Monday, Sep. 13, 1937
Logotype Trouble
To save time and space 1,400 Associated Press newspapers use a logotype, AP, to label AP stories. For nearly 40 years AP has been trying to make its symbol mean as much on newsstories as "sterling" means on silver. Unnoticed though it is by hurried readers, the little logotype can even by its absence make news.
Fortnight ago, in the massive office building owned by Chicago's Daily News, Publisher William Franklin (''Frank") Knox, Republican candidate for Vice
President in 1936, stared at an AP dispatch which carried no logotype. Colonel Knox's face, normally ruddy and smiling, became ruddy and grim. He strode into his office, whose walnut panels once adorned the private library of late News Publisher Victor Lawson. Popping down before his little typewriter beside his great desk, Publisher Knox jangled the keys. In rare rough rider style he rattled off an editorial ripping into AP--the great press association of which Publisher Victor Lawson was founder, of which Melville Stone (founder of the News) was long general manager. He wrote:
"Since Melville Stone's death the organization has been experimenting, not always to the benefit of its old reputation. However, to those who knew and admired the AP tradition, it comes as a shock to learn that the management is now offering to members a new Washington column of such doubtful ethical quality that the AP is not even willing to take public responsibility for it. . . . A gossip column . . . the lowest form of journalism! . . . Shades of Victor Lawson! . . ."
Under zestful Melville Elijah Stone for 25 years, the accent of AP was on straight news. But because of the changing needs of its member newspapers AP gradually added comics, comment, cookery, other "features." One offering, used regularly by over 100 of the 1,400 dailies, is "Washington Daybook," launched eight years ago under General Manager Kent Cooper's dictum that it should not be ''spontaneous news, but clean anecdote, humor and history." Fourteen months ago AP's feature chief, Hearst-trained William T. McCleery, assigned Preston Grover to apply his salty Utah touch to this Capitol comment. Not gossipy but increasingly spicy, Preston Grovers column attempts humor, shuns scandal, specializes in harmless speculation.
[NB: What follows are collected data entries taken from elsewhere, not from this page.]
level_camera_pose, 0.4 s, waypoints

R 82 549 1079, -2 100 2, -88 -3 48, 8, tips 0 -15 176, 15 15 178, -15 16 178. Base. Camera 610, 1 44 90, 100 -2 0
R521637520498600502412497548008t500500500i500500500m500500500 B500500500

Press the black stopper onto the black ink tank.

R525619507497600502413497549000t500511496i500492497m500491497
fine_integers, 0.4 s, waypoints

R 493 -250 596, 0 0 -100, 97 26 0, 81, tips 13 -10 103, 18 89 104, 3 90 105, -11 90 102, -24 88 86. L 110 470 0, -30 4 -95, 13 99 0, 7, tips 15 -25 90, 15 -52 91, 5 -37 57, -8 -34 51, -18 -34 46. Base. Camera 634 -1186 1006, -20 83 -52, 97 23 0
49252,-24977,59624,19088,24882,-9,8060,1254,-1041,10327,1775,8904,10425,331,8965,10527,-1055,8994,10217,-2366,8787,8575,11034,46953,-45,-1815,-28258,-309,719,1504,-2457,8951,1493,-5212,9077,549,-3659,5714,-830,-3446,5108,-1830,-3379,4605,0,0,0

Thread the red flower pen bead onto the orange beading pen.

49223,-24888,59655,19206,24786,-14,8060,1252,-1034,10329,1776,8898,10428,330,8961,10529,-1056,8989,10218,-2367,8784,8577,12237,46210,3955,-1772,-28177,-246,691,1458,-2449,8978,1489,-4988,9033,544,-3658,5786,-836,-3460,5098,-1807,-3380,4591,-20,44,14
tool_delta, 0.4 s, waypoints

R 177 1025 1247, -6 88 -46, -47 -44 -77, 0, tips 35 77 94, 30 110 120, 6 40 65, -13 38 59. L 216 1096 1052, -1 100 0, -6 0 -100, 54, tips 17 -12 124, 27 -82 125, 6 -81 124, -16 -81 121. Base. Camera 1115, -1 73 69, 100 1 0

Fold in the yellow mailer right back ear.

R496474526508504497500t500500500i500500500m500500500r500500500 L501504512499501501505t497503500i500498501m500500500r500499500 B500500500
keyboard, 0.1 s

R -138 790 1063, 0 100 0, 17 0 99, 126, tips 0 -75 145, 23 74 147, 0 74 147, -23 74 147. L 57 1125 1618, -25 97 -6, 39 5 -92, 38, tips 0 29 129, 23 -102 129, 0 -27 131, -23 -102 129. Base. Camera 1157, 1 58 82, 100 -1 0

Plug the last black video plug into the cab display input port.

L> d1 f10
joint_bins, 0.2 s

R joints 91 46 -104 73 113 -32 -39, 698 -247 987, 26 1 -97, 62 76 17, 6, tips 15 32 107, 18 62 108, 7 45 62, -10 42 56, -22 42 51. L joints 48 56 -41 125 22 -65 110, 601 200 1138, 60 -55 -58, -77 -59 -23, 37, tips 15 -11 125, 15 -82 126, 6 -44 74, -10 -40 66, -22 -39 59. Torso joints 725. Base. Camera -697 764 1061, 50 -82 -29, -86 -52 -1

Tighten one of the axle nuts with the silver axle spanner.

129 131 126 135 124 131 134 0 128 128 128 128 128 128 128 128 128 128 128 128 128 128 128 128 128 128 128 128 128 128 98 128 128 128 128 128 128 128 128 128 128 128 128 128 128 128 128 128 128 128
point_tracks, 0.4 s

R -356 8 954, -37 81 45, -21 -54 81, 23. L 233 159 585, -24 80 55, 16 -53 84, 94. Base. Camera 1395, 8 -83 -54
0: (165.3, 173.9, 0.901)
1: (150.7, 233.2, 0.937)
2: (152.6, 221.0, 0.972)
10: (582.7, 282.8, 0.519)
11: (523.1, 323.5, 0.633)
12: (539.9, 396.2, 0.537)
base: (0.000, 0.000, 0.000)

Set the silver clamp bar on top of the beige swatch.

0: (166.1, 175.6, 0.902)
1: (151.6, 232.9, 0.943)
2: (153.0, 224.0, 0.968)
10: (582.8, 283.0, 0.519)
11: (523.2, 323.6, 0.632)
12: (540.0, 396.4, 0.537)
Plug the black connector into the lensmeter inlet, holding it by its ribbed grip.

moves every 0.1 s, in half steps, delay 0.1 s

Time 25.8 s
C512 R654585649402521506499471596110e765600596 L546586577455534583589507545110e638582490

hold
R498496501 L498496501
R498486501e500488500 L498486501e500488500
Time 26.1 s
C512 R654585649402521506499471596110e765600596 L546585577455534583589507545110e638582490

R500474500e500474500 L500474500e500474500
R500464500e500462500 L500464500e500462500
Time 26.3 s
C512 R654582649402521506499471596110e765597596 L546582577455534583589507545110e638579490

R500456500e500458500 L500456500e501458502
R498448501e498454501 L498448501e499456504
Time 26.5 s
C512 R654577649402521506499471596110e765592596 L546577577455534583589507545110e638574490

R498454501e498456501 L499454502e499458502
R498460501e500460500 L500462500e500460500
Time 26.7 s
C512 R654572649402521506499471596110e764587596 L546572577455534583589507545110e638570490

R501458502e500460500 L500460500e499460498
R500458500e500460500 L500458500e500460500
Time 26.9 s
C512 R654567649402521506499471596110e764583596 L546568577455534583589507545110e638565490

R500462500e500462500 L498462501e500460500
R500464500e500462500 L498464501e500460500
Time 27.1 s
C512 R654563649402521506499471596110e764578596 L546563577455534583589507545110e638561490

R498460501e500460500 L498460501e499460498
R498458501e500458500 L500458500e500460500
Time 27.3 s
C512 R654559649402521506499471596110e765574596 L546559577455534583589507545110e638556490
The righteous and revered late publisher of the New York Times, Adolph Simon Ochs, early suggested that the pregnant logotype be omitted on AP feature stories. Since last May AP has circularized its members saying: "NO LOGOTYPE PLEASE! Editors: In the interests of providing a livelier Washington column than would be possible under strict adherence to the rules of Associated Press reporting, Preston Grover is being given a latitude of expression which makes it mandatory that the AP logotype be omitted from his copy."
Although he discovered this fact belatedly Publisher Knox acted in haste. In doing so he broke an unwritten rule: no AP member complains about policies publicly without first mumbling his grievances before AP's board of directors. But the Knox distaste for calumny was well-fed while he stumped for Alf Landon during the grueling days leading up to last Nov. 3, and he had acquired an acute distaste for all those whom he considers journalistic scavengers. In addition the Colonel is known to boast that 75% of his wire news is selected from the United Press, a well-paying tenant in the News Building.
At the October meeting of AP's solemn board Publisher Knox will learn whether he can vent his personal ire without challenge from AP. That he cannot was indicated last week when AP, clucking proudly, asserted in trade paper advertisements that Preston Grover's daily stint is ''A credit to American journalism . . . logotype or no logotype."